Menurutnya, driver juga harus mendapat bayaran normal di kedua orderan. Tapi kebijakan baru Gojek Indonesia ini justru mengambil 78% hak bayaran driver

Hal ini sontak menjadi perbincangan warganet pengguna Twitter. Bahkan di sana banyak juga driver ojol yang menyetujui utas berisi keluhan tersebut. Mereka juga membagikan ceritanya yang hanya mendapat upah sangat sedikit dari kedua orderan yang masuk.

Kebijakan pesanan gabungan

Kini, ada kebijakan pesanan gabungan sebagai salah satu fitur yang tersedia di layanan transportasi online, terlebih jika ingin memesan makanan. Pesanan gabungan ini diklaim mampu meningkatkan produktivitas mengantar makanan ke konsumen. Driver bisa menyelesaikan dua pesanan dalam sekali jalan dengan memperoleh dua tarif pengiriman sekaligus.
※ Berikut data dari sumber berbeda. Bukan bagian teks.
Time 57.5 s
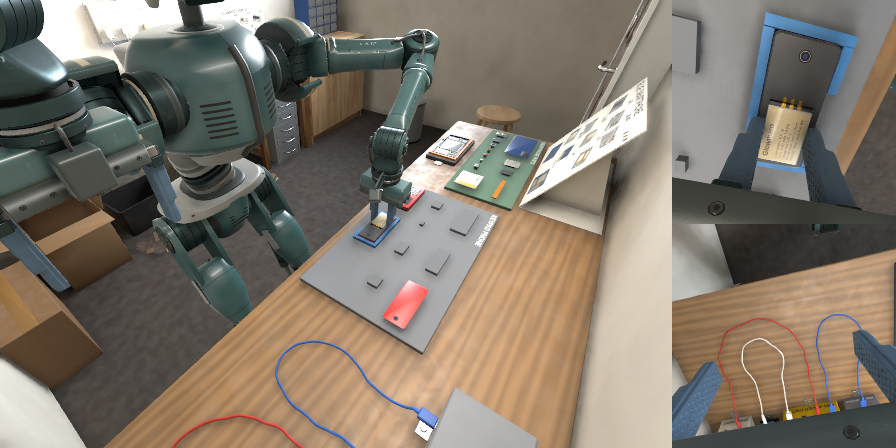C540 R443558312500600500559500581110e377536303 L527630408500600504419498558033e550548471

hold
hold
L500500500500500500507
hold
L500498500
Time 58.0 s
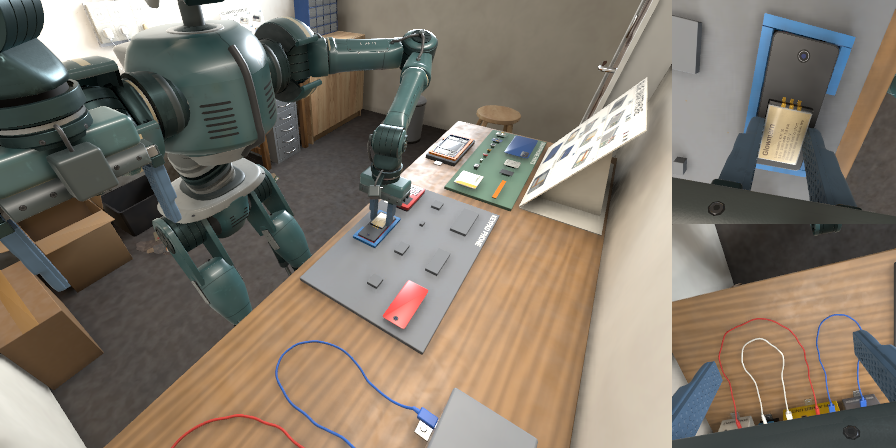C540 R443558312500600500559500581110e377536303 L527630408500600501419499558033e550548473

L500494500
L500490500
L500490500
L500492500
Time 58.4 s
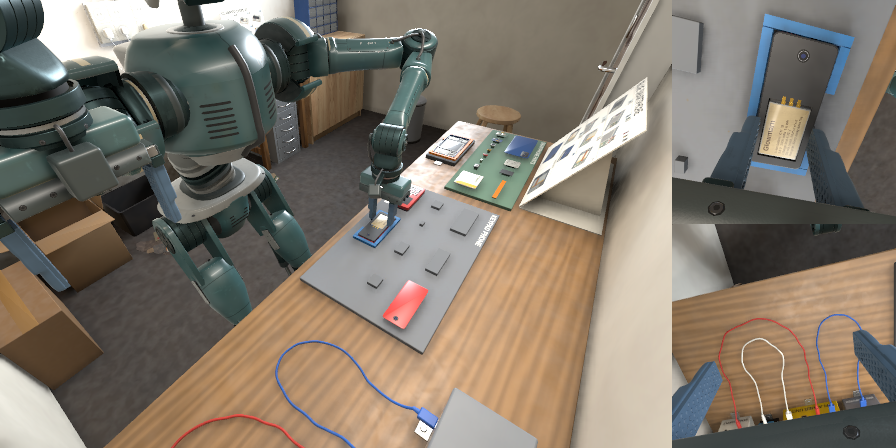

Pesanan gabungan ini baru bisa dinikmati di Bandung dan area sekitar Jabodetabek. Berikut beberapa syarat pesanan gabungan:

  • Pesanan gabungan dilakukan di restoran GoBiz dan Super.
  • Driver menerima maksimal 2 orderan di satu restoran yang sama.
  • Waktu tempuh antar pelanggan harus berdekatan antara 5-10 menit.
  • Driver harus mengantar pesanan secara benar dan tidak tertukar.
  • Hanya mitra terpilih yang bisa menerima pesanan gabungan ini.
  • Driver tidak bisa cancel atau membatalkan pesanan gabungan.

Sayangnya, pesanan gabungan ini justru mengurangi jumlah poin pesanan kedua. Jika orderan terpisah driver bisa mendapat maksimal 3 poin, lain halnya ketika pesanan gabungan hanya bisa menerima 2 poin saja. Inilah yang membuat seolah driver tidak mendapat upah semestinya.

Kebijakan menyengsarakan driver ojol

Kebijakan yang merugikan driver ojol tidak hanya terjadi sekali ini saja. Praktik kerja super eksploitatif ini membuat driver ojol tidak bisa bebas dalam pekerjaannya. 

Penggunaan kata ‘kemitraan’ pun perlu dievaluasi lantaran kemitraan di sini seharusnya hubungan kerja yang setara dan adil berdasar prinsip saling memerlukan, mempercayai, memperkuat, dan menguntungkan.

Sayangnya, kemitraan ini bersifat palsu. Driver ojol tidak memperoleh haknya sebagai mitra, melainkan bekerja dalam hubungan kerja buruh dan pengusaha. Perusahaan seolah menghindari memberi upah minimum, jaminan kesehatan, upah lembur, pesangon, hak libur, dan jam kerja layak.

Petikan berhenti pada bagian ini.